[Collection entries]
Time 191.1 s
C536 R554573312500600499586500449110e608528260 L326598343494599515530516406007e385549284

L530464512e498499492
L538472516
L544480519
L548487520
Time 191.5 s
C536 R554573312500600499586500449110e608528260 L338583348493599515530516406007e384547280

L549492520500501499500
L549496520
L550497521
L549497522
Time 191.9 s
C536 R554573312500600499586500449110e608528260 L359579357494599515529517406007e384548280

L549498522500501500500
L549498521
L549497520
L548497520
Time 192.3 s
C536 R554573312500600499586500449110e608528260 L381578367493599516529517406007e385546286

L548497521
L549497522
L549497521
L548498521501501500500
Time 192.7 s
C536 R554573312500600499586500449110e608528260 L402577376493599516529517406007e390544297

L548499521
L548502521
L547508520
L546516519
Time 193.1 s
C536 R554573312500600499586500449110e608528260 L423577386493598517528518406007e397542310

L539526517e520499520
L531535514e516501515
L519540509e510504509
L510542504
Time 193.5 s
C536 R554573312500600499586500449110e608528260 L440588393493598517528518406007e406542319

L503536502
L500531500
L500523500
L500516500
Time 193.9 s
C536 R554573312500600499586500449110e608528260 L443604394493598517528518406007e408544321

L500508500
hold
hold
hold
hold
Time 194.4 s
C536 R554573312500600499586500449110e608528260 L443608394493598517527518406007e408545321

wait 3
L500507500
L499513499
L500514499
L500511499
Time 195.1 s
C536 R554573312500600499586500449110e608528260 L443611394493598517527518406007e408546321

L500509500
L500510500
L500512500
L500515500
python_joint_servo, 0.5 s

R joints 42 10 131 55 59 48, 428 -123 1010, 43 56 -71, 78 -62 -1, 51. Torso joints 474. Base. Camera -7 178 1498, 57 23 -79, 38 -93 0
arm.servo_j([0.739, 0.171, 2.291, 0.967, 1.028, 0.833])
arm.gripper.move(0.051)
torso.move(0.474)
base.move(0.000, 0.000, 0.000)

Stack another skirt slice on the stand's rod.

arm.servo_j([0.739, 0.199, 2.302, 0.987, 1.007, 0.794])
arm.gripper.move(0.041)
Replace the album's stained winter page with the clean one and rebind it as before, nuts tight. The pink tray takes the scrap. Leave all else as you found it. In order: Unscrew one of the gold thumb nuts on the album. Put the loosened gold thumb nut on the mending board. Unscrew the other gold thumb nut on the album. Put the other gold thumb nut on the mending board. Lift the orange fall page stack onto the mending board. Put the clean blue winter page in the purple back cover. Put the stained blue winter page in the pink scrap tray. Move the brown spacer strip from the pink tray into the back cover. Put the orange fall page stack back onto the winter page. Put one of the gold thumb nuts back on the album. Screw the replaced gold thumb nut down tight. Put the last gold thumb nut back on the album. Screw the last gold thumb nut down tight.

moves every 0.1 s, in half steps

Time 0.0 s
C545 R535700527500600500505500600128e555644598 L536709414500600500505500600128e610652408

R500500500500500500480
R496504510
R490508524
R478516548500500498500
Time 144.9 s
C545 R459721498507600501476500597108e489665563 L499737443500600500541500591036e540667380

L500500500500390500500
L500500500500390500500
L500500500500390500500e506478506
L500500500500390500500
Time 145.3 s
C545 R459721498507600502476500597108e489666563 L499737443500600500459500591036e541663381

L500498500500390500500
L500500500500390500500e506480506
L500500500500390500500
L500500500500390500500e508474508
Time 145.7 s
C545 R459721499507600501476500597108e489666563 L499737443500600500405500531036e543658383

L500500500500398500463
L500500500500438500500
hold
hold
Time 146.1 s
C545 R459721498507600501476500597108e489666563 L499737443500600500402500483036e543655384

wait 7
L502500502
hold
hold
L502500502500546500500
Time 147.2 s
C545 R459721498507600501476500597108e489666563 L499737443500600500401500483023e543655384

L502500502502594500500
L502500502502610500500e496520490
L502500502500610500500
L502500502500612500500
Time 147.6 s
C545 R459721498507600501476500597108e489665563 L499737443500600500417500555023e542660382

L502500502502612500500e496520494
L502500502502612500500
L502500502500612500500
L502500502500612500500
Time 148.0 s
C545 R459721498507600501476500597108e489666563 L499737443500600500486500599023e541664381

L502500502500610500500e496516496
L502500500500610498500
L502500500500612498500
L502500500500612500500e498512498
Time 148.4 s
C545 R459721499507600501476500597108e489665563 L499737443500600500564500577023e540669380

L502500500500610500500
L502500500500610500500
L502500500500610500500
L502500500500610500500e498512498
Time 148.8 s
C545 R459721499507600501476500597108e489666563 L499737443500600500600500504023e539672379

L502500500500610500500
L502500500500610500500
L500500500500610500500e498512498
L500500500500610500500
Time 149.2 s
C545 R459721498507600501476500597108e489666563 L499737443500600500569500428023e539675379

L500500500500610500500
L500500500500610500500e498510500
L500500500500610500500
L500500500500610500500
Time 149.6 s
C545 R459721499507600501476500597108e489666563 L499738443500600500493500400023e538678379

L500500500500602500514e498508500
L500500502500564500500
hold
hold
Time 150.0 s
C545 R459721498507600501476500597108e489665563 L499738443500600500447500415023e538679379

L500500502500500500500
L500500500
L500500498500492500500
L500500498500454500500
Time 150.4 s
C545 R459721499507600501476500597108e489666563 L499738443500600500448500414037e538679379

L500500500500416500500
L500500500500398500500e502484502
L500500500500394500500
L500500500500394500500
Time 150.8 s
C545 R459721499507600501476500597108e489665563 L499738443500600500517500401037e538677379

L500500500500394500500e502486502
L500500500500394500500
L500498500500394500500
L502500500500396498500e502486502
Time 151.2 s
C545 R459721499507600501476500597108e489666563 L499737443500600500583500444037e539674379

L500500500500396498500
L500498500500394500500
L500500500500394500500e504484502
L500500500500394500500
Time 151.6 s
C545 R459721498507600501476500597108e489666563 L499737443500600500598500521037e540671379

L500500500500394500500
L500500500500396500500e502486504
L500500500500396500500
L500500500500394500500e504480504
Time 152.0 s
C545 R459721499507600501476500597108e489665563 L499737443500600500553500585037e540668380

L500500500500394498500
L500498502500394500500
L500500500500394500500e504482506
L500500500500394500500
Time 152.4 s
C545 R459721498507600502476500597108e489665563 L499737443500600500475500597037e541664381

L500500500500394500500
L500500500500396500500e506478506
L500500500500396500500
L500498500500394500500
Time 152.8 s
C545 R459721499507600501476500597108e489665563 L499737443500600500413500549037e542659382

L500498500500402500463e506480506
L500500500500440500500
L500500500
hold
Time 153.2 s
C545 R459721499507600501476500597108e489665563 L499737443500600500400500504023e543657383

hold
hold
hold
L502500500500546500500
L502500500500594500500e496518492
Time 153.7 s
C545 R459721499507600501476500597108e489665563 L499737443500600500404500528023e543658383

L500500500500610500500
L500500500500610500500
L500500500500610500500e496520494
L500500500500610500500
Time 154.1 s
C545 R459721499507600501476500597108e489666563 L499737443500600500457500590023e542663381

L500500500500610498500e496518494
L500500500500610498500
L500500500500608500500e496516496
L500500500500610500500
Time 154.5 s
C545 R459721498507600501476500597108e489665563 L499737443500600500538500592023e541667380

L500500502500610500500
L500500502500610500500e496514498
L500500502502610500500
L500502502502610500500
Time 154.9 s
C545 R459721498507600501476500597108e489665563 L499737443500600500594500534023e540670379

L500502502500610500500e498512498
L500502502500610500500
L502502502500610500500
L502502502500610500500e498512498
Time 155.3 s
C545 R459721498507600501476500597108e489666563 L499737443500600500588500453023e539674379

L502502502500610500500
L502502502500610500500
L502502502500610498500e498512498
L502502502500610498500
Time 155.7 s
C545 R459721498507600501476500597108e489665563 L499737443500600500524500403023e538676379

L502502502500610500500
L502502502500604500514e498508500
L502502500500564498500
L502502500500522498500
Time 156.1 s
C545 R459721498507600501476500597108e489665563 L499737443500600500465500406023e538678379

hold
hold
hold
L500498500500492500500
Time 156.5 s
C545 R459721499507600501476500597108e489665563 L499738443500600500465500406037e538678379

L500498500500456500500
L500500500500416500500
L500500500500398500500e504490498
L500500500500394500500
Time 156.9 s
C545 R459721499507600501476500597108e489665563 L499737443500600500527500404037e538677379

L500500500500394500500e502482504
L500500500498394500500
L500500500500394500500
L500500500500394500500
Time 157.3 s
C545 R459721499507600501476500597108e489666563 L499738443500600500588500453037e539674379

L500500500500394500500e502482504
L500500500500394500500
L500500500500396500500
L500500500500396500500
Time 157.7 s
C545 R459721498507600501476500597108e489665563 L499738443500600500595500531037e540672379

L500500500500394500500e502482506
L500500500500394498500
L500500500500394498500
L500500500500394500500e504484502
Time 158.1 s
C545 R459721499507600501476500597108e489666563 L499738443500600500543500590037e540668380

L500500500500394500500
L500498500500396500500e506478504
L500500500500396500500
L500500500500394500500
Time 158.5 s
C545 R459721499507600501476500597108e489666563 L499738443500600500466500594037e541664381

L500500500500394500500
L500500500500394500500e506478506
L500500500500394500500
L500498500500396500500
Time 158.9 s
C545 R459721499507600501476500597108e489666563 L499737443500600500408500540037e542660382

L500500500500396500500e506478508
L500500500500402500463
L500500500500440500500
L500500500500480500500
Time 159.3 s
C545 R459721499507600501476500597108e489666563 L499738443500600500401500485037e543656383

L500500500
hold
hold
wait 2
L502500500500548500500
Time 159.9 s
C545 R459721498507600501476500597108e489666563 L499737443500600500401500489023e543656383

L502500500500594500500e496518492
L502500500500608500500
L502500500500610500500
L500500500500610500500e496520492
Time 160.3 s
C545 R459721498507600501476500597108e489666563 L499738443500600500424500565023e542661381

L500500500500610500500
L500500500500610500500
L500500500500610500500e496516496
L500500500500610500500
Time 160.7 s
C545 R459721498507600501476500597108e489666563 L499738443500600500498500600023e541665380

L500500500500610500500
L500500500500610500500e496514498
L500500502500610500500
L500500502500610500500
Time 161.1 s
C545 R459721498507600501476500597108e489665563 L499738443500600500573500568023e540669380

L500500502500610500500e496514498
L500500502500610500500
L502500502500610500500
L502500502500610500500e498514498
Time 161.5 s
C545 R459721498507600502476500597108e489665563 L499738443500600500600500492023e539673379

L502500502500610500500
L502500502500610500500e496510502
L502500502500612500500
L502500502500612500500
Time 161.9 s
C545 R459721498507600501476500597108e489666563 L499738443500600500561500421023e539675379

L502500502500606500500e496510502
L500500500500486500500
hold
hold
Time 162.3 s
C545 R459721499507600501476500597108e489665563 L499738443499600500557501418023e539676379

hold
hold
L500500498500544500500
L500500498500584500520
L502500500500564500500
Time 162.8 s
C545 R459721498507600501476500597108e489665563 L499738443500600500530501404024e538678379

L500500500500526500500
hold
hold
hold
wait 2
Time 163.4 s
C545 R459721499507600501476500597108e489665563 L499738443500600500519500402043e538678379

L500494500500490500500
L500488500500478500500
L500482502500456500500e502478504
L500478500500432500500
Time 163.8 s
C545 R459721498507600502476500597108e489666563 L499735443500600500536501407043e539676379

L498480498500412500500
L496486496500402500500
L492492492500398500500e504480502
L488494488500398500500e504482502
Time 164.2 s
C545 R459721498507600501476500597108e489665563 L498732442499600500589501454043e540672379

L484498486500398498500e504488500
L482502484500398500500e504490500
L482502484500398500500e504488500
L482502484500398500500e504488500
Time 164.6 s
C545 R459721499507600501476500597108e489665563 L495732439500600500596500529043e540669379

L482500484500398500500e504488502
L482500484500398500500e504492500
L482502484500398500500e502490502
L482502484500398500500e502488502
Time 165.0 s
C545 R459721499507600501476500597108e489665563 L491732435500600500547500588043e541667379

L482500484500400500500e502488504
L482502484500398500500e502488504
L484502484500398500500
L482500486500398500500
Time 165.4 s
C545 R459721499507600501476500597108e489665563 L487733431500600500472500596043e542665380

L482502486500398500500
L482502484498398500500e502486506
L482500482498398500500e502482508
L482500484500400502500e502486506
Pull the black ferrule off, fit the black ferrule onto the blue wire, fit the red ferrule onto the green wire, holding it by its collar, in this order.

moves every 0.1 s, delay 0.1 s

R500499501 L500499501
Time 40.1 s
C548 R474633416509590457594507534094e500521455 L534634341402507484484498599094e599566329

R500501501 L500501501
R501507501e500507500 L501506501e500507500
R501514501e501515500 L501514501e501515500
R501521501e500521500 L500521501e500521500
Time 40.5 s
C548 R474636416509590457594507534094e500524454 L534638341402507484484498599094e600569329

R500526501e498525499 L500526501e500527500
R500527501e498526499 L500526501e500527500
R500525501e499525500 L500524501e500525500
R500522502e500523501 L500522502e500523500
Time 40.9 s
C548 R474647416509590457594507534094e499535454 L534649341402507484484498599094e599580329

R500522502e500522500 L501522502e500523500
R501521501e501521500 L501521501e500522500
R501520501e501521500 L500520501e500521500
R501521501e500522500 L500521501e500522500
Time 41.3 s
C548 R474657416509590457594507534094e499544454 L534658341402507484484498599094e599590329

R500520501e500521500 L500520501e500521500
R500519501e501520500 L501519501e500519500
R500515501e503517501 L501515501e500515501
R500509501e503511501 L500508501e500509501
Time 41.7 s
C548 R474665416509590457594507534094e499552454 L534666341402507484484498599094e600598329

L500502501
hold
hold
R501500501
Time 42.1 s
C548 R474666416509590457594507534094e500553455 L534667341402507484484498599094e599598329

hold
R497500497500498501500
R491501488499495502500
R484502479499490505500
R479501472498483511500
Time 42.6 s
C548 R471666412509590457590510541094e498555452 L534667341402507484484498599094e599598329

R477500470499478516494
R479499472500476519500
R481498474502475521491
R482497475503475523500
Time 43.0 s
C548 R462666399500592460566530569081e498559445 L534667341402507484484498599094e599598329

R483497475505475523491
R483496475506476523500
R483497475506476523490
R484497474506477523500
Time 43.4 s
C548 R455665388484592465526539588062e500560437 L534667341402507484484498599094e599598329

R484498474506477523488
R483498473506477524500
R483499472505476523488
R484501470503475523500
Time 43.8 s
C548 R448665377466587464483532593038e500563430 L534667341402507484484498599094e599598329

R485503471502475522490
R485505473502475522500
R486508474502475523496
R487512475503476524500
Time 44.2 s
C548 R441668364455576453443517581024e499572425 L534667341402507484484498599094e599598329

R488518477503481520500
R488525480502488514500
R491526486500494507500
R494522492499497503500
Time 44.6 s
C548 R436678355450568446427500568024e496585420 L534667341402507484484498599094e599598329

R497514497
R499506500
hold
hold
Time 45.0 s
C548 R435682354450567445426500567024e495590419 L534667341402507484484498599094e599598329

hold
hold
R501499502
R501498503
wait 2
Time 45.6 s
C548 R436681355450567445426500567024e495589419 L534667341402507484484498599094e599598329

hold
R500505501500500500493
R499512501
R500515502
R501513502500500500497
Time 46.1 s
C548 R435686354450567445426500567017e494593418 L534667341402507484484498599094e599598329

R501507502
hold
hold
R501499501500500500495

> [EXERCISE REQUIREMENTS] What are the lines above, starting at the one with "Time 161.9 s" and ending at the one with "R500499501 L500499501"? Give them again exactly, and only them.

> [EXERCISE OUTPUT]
Time 161.9 s
C545 R459721498507600501476500597108e489666563 L499738443500600500561500421023e539675379

L502500502500606500500e496510502
L500500500500486500500
hold
hold
Time 162.3 s
C545 R459721499507600501476500597108e489665563 L499738443499600500557501418023e539676379

hold
hold
L500500498500544500500
L500500498500584500520
L502500500500564500500
Time 162.8 s
C545 R459721498507600501476500597108e489665563 L499738443500600500530501404024e538678379

L500500500500526500500
hold
hold
hold
wait 2
Time 163.4 s
C545 R459721499507600501476500597108e489665563 L499738443500600500519500402043e538678379

L500494500500490500500
L500488500500478500500
L500482502500456500500e502478504
L500478500500432500500
Time 163.8 s
C545 R459721498507600502476500597108e489666563 L499735443500600500536501407043e539676379

L498480498500412500500
L496486496500402500500
L492492492500398500500e504480502
L488494488500398500500e504482502
Time 164.2 s
C545 R459721498507600501476500597108e489665563 L498732442499600500589501454043e540672379

L484498486500398498500e504488500
L482502484500398500500e504490500
L482502484500398500500e504488500
L482502484500398500500e504488500
Time 164.6 s
C545 R459721499507600501476500597108e489665563 L495732439500600500596500529043e540669379

L482500484500398500500e504488502
L482500484500398500500e504492500
L482502484500398500500e502490502
L482502484500398500500e502488502
Time 165.0 s
C545 R459721499507600501476500597108e489665563 L491732435500600500547500588043e541667379

L482500484500400500500e502488504
L482502484500398500500e502488504
L484502484500398500500
L482500486500398500500
Time 165.4 s
C545 R459721499507600501476500597108e489665563 L487733431500600500472500596043e542665380

L482502486500398500500
L482502484498398500500e502486506
L482500482498398500500e502482508
L482500484500400502500e502486506
Pull the black ferrule off, fit the black ferrule onto the blue wire, fit the red ferrule onto the green wire, holding it by its collar, in this order.

moves every 0.1 s, delay 0.1 s

R500499501 L500499501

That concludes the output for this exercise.